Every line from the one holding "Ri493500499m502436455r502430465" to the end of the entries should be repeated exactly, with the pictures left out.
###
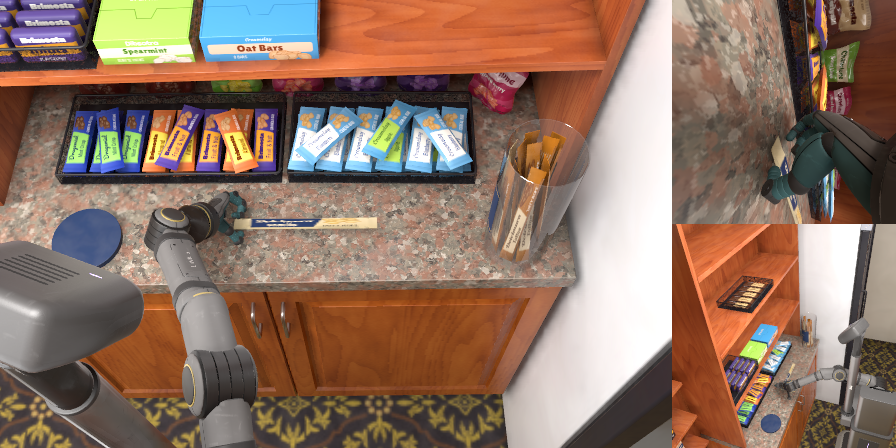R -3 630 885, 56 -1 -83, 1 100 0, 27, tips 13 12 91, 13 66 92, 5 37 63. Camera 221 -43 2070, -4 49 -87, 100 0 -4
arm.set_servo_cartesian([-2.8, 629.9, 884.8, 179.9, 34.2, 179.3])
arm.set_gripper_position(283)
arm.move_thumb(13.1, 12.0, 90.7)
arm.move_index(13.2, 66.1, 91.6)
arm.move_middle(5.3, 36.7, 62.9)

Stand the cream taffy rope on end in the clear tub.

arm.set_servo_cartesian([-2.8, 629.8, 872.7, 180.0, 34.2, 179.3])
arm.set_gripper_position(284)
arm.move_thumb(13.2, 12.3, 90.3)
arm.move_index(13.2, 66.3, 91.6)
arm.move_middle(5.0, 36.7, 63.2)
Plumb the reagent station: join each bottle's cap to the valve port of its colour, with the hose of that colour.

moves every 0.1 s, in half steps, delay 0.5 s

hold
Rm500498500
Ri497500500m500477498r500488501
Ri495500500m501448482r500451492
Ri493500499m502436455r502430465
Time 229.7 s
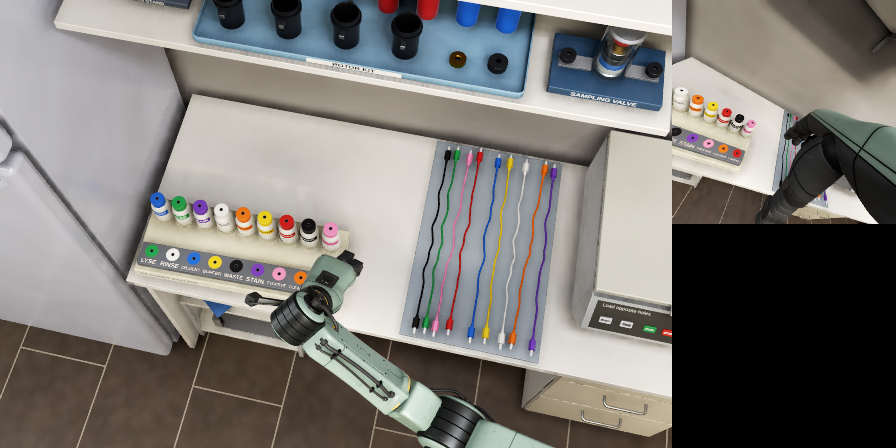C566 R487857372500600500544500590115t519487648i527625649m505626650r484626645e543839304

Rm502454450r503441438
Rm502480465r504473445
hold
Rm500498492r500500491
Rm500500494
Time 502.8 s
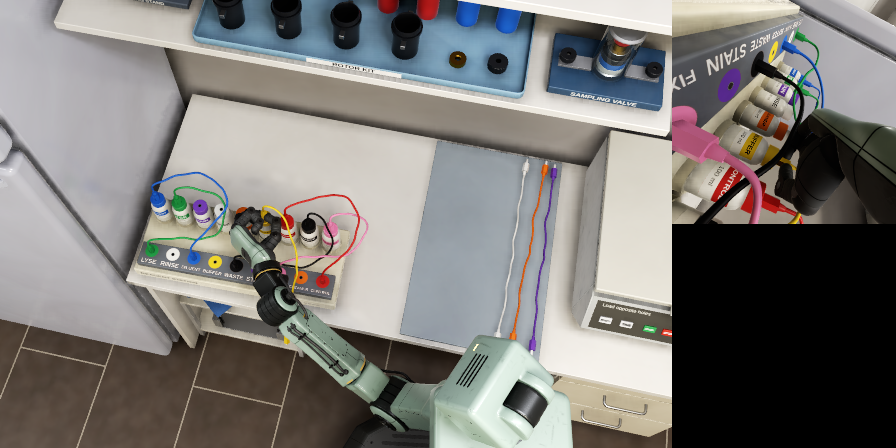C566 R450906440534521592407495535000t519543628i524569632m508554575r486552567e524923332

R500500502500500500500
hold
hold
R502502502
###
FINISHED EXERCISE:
Ri493500499m502436455r502430465
Time 229.7 s
C566 R487857372500600500544500590115t519487648i527625649m505626650r484626645e543839304

Rm502454450r503441438
Rm502480465r504473445
hold
Rm500498492r500500491
Rm500500494
Time 502.8 s
C566 R450906440534521592407495535000t519543628i524569632m508554575r486552567e524923332

R500500502500500500500
hold
hold
R502502502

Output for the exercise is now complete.